Plus d’un an après l’entrée en vigueur de la réforme repoussant l’âge légal de la retraite à 64 ans, le dossier de l’emploi des seniors reste un chantier inachevé. En France, seuls 58,4 % des 55-64 ans occupaient un emploi en 2023, un taux nettement inférieur à celui de nombreux voisins européens. Si tout le monde s’accorde sur la nécessité d’agir, les mesures concrètes peinent encore à se matérialiser.
Alors que les discussions sur l’emploi des seniors s’étaient intensifiées après l’échec du Pacte de la vie au travail en avril dernier, un compromis a finalement été trouvé jeudi 14 novembre, après plusieurs semaines de négociations. Ce projet d’accord, intitulé Accord national interprofessionnel en faveur de l’emploi des salariés expérimentés, doit désormais être validé par les instances dirigeantes des différentes organisations, qui se prononceront avant la fin du mois de novembre 2024.
Lors des négociations, une proposition phare a refait surface : le CDI senior, nouvellement renommé Contrat de valorisation de l’expérience (CVE).
Le CDI senior, qu’est-ce que c’est ?
L’emploi des seniors répond à une double problématique : favoriser l’embauche tout en sécurisant le maintien en poste. Le CDI senior est un dispositif proposé par le patronat, qui cible les demandeurs d’emploi âgés d’au moins 60 ans, inscrits au chômage depuis six mois ou plus. Il permettrait aux seniors de continuer à travailler à taux plein jusqu’à la retraite sans craindre de licenciement – à l’exception des motifs légaux. De leur côté, les employeurs pourraient bénéficier de diverses aides financières pour recruter des travailleurs expérimentés.

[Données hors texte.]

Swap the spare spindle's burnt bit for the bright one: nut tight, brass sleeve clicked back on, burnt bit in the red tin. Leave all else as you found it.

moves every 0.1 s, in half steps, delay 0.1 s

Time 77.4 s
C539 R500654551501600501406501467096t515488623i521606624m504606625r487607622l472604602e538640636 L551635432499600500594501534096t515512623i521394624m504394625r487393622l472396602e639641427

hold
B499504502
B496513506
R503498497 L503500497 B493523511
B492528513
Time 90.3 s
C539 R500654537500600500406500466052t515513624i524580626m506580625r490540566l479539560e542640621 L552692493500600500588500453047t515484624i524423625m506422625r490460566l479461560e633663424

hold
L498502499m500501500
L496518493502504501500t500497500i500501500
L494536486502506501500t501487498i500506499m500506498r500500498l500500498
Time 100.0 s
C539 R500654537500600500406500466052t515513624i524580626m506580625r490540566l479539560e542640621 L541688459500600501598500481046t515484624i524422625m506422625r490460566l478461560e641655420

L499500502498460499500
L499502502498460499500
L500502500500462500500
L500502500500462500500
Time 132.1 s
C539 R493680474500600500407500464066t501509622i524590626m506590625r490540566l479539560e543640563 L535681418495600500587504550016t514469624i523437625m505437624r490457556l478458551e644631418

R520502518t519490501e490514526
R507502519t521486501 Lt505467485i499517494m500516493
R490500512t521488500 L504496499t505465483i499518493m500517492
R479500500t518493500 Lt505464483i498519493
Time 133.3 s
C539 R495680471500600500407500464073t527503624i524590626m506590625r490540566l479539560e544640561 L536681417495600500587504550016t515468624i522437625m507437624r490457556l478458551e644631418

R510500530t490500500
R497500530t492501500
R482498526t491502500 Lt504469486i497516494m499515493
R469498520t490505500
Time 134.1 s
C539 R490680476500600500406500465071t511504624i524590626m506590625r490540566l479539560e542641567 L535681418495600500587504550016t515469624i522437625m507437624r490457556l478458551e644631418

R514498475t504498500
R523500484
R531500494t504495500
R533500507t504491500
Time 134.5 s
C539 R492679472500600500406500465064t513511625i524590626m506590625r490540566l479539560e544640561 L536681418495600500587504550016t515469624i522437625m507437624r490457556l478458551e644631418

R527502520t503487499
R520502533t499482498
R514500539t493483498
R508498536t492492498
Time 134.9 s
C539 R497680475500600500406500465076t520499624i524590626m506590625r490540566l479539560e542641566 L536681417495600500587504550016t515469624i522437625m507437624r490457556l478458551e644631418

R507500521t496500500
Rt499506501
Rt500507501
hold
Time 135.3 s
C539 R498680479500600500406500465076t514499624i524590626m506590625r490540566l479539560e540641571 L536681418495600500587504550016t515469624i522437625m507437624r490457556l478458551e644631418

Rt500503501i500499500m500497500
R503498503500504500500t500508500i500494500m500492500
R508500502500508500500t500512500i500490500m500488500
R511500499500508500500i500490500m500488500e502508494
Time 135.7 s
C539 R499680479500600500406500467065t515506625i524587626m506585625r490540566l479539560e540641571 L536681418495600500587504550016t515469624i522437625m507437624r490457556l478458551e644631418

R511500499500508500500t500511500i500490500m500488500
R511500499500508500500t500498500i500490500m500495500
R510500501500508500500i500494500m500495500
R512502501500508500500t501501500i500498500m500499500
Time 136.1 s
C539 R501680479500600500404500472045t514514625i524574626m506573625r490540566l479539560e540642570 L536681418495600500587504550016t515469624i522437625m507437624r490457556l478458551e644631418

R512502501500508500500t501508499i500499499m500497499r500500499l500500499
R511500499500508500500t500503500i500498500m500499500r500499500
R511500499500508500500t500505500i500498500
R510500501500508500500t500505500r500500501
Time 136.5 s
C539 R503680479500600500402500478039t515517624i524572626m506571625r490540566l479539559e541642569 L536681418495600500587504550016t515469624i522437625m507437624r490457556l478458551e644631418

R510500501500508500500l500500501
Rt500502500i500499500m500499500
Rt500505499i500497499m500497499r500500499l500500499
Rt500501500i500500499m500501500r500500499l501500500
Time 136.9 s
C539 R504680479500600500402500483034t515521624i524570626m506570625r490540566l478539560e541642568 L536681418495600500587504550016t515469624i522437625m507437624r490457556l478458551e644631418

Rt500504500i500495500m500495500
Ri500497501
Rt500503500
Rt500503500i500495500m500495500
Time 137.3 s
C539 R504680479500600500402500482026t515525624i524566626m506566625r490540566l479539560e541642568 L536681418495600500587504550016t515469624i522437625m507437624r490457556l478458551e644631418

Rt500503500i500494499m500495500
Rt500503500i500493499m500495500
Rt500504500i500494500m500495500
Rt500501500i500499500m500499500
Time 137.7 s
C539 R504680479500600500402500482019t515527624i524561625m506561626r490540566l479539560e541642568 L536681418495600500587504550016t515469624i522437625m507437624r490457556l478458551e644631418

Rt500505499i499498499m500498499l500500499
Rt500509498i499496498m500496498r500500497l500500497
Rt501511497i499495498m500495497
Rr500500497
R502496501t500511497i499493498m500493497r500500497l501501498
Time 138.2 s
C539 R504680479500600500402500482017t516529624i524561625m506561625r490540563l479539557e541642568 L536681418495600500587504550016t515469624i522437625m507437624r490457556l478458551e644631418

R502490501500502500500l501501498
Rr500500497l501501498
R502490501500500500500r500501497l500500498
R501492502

Cette mesure, abandonnée au printemps dernier, refait surface dans un contexte où plus de 30 % des actifs ont dépassé les 50 ans, un chiffre qui pourrait atteindre 40 % en 2050.
Qui pourrait en bénéficier ?
Le CVE présente des bénéfices potentiels pour les deux parties concernées : les salariés et les employeurs.
Pour les salariés, le dispositif offre une sécurité accrue en garantissant un emploi à temps plein jusqu’à la retraite. Le CVE introduit également davantage de flexibilité sur l’organisation du temps de travail, avec la possibilité d’adapter les horaires et d’accéder à plus de formations. Parmi les mesures phares, la retraite progressive permet de travailler à temps partiel tout en touchant une partie de sa pension. L’accès sera désormais possible dès 60 ans, soit quatre ans avant l’âge légal de départ à la retraite fixé par la réforme de 2023.
Du côté des employeurs, le CVE allège les charges grâce à des aides ou des réductions de cotisations sociales, rendant l’embauche de seniors plus attractive financièrement.
Le texte prévoit également une négociation obligatoire tous les trois ans sur l’emploi des seniors dans les branches professionnelles et les entreprises de 300 salariés ou plus. L’entretien professionnel à partir de 45 ans est renforcé. Une nouvelle étape est introduite : un rendez-vous dans les deux années précédant les 60 ans pour discuter des conditions de maintien en emploi.
Parmi les critiques, la mesure suscite des préoccupations liées à la discrimination et à la confidentialité. Les entreprises pourraient être tentées de favoriser l’embauche d’employés âgés de plus de 60 ans pour bénéficier des allègements de charges, au détriment d’autres candidats. De leur côté, les salariés pourraient être amenés à divulguer des informations personnelles pour prouver leur éligibilité. Enfin, bien qu’il soit présenté comme un contrat à durée indéterminée, la fixation d’une échéance remet en question cette qualification.
Où en sont les négociations ?
De nouveaux échanges sont prévus pour jeudi 28 novembre. Si le texte est adopté, son application sera soumise à une phase de test, et son adoption définitive dépendra des résultats observés durant cette période. Actuellement, le projet d’accord est soumis à la signature des organisations patronales et syndicales.